Après l’interview de Joffrey qui nous a emmené sur les routes de  la Panaméricaine dans son 4×4, voici le portrait de Laura Oppelt (son Instagram et son site internet), une jeune photographe allemande de 20 ans qui vit en Norvège.

 

Bonjour Laura, pour commencer, pourrais-tu nous en dire un peu plus sur toi ?

 

Laura Oppelt
Laura Oppelt

Bonjour, je suis une photographe autodidacte semi-professionnelle originaire d’un petit village de Bavière, dans le Sud de l’Allemagne.

 

Je suis passionnée de randonnées pédestres et de photographie de paysage. Heureusement, ces passions vont très bien ensemble et j’arrive à combiner les deux pendant mon temps libre.

 

En ce qui concerne mon matériel, je suis équipée d’un Canon 6D monté d’un grand angle Canon 16-35mm f/4. J’emporte toujours avec moi mon objectif Sigma 20mm f1.4 (que j’utilise pour les photos de nuit) et mon téléobjectif Canon 24-105mm f/4.

 

J’utilise aussi un trépied Sirui, des filtres Lee et plusieurs accessoires comme une télécommande, du matériel de nettoyage… Pour me tenir chaud pendant les froides nuits étoilées, je fais confiance à la marque autrichienne « The Heat Company » pour laquelle je suis ambassadrice.

 

J’ai obtenu mon baccalauréat en 2017, mais au lieu d’enchainer à l’Université ou en apprentissage, j’ai préféré faire une petite pause. À l’époque, je travaillais pour économiser un peu d’argent pour voyager (je suis allée dans les îles Féroé et en France). À côté de ça, il y avait un rêve que j’avais envie de réaliser : partir vivre une année dans un pays étranger.

 

En mars 2018, c’est devenu une réalité, je suis partie pour la Norvège.
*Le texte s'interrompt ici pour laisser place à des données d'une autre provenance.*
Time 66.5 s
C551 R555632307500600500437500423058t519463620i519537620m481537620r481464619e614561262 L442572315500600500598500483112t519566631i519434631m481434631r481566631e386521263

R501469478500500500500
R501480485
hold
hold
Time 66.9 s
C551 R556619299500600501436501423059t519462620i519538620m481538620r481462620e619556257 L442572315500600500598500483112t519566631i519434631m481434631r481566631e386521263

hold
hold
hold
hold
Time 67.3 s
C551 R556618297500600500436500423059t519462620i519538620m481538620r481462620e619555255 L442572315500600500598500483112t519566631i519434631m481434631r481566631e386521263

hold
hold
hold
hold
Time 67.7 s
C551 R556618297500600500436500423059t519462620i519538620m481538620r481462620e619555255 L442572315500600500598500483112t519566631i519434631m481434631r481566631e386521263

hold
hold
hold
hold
Comme je suis très « famille » (j’ai deux frères et sœurs plus jeunes, beaucoup de cousins/cousines) et que j’adore passer du temps avec les enfants, j’ai choisi de devenir jeune fille au-pair dans une famille d’accueil.

 

Laura Oppelt
Photo Laura Oppelt

 

J’y retournerai probablement au cours de l’été 2019 pour commencer un apprentissage en tant que photographe commerciale.

 

1. Pourrais-tu nous résumer ton parcours jusqu’à présent ?

 

J’ai grandi à la campagne, depuis que je suis enfant je passe mon temps à l’extérieur à profiter de la nature. J’ai toujours eu un lien très fort à la nature.

 

Puis à l’âge de neuf ans, j’ai eu mon premier appareil photo, et j’ai commencé à littéralement tout photographier autour de moi. C’étaient juste des snapshots de mauvaise qualité, mais j’y ai pris goût et plus tard, je me suis offert avec mes économies mon premier appareil reflex.

 

Au cours de l’été 2013, j’ai finalement acheté un Canon 600D, « l’appareil des débutants ». Depuis ce jour, je n’ai cessé d’essayer d’améliorer mes connaissances (c’est toujours le cas !) et je me suis naturellement spécialisée en photographie de paysage. Être à l’extérieur et faire de la photo, il ne m’en faut pas plus.

 

Pendant cette période d’intense activité, j’ai connu plusieurs moments marquants. Des moments d’une beauté incroyable, qui m’ont fait prendre conscience que je progressais parce que je savais ce que je faisais. C’est à ce moment que je me suis rendue compte à quel point la photographie était importante pour moi.

 

J’ai même remporté quelques petits concours à l’époque. Mais mes progrès les plus importants  eurent lieu en 2016, lorsque je suis passée au capteur plein format.

 

Même si le matériel est secondaire et qu’il n’est qu’un médium pour capturer des images, il m’a permis de repousser mes limites beaucoup plus loin. La meilleure façon d’apprendre restera toujours la pratique : essayer, échouer, recommencer.

 

J’ai beaucoup appris durant mes voyages, j’ai découvert des endroits merveilleux et appris à apprécier la beauté de notre planète. Je me considère toujours comme une apprentie, et lentement je trouve mon style, d’ailleurs je suis curieuse de voir ce que l’avenir me réserve…

 

2. Justement, tu as un style fort, coloré et plein de mysticisme, comment as-tu fait pour le trouver ?

 

Laura Oppelt
Photo Laura Oppelt

 

Je pense que trouver son style demande du temps, et que c’est quelque chose qui ne finit jamais. Je suis donc toujours en train de le développer. Mais pour en arriver là où je suis actuellement, je m’inspire autant que possible d’autres photographes.

 

Étudier leurs photos, essayer de comprendre ce qui rend leur style si particulier, comparer le travail de différents artistes, en bref élargir mon horizon – voilà ce qui m’a aidé et ce qui m’aide encore.

 

Essayer, échouer, apprendre de ses erreurs et recommencer encore, c’est la meilleure façon de progresser. Il ne faut pas avoir peur de demander l’avis d’autres personnes, parce qu’elles verront des choses que vous n’avez probablement pas remarqué.

 

J’ai commencé à poster mes photos sur différentes plateformes, allemandes et internationales pour recevoir un feedback constructif sur mon travail et ce que je devais améliorer.

 

Parallèlement à ça, je recommande vraiment de s’entourer de personnes ayant le même état d’esprit que vous, et aussi de se former en ligne avec des tutos. Ce qui booste beaucoup la créativité, c’est de se connecter aux autres, et de s’inspirer de ce qu’ils font.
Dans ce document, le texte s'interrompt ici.